On other icy dwarf planets at the edge of the Solar System, similar cryovolcanoes have been found. 

"Under the ice crusts, there is a layer of water, or perhaps water with something else like ammonia, and if that liquid can come to the surface, that is what we call cryovolcanism," senior research scientist at NASA’s Jet Propulsion Laboratory Dr Rosaly Lopes explained to National Geographic. "It just means cold volcanism.”

In this case, the ice and water acted as the "lava" spewing out of the volcano. Assessing the caldera and its surroundings, the team found that the volcano had spewed enough material to be classed as a supervolcano.

"In view of the size of the caldera and the large scale of the surrounding distribution of water ice, we propose that Kiladze is a 'supervolcano' in which one or more explosive events has scattered more than ~1,000 km3 [240 cubic miles] of icy cryomagma erupted from the interior onto the surface," the team wrote in their paper. 
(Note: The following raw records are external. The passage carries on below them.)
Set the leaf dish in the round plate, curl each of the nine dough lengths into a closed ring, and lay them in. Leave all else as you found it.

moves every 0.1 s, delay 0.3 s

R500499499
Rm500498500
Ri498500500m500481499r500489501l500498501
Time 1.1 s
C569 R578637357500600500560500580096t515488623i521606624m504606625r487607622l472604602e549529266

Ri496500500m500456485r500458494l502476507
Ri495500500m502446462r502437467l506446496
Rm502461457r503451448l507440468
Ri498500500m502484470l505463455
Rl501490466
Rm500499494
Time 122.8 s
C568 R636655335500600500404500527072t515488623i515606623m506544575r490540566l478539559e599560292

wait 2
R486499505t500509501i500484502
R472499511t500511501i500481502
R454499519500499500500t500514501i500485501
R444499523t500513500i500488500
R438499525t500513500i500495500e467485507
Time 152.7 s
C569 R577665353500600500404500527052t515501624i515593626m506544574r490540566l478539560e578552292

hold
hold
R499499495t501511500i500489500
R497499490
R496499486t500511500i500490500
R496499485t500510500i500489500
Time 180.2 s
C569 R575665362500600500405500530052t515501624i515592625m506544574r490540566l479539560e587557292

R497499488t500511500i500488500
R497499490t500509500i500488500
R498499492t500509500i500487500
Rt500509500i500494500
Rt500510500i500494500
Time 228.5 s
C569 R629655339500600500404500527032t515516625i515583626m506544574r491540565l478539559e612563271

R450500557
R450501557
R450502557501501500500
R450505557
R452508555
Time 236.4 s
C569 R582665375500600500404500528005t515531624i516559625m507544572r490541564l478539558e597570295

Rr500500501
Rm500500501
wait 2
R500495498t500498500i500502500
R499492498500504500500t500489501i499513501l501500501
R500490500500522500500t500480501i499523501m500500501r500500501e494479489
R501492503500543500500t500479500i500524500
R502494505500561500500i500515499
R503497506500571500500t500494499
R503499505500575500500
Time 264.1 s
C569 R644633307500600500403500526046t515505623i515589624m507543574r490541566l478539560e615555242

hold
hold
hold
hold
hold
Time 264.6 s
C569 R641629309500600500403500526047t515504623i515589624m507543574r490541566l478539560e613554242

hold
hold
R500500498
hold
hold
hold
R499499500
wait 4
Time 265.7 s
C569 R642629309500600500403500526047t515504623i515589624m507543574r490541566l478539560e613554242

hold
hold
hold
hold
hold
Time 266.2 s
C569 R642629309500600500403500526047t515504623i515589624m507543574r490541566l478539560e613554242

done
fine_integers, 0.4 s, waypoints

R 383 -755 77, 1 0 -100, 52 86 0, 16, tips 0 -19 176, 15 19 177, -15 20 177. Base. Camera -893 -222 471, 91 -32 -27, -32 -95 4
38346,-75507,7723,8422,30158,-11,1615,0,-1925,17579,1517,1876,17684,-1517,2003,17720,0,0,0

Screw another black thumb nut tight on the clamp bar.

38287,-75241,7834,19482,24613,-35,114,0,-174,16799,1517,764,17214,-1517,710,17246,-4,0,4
Just like on Earth, volcanoes need a heat source, which on Pluto likely comes from its core. Of particular interest was that the water ice carried the spectral signature of an ammoniated compound. Ammonia depresses the freezing point of water, meaning that it could be keeping pockets of fluid sloshing around in Pluto's interior even as the core cools down. 

"We don't know if there is a subsurface global ocean of water plus various chemicals, or simply pockets of water plus chemicals left over from the time Pluto formed and had a hot interior," Planetary scientist Dale Cruikshank said in a statement. "This is a mystery for the next generation of planetary scientists to solve."

The study is published on pre-print server arXiv.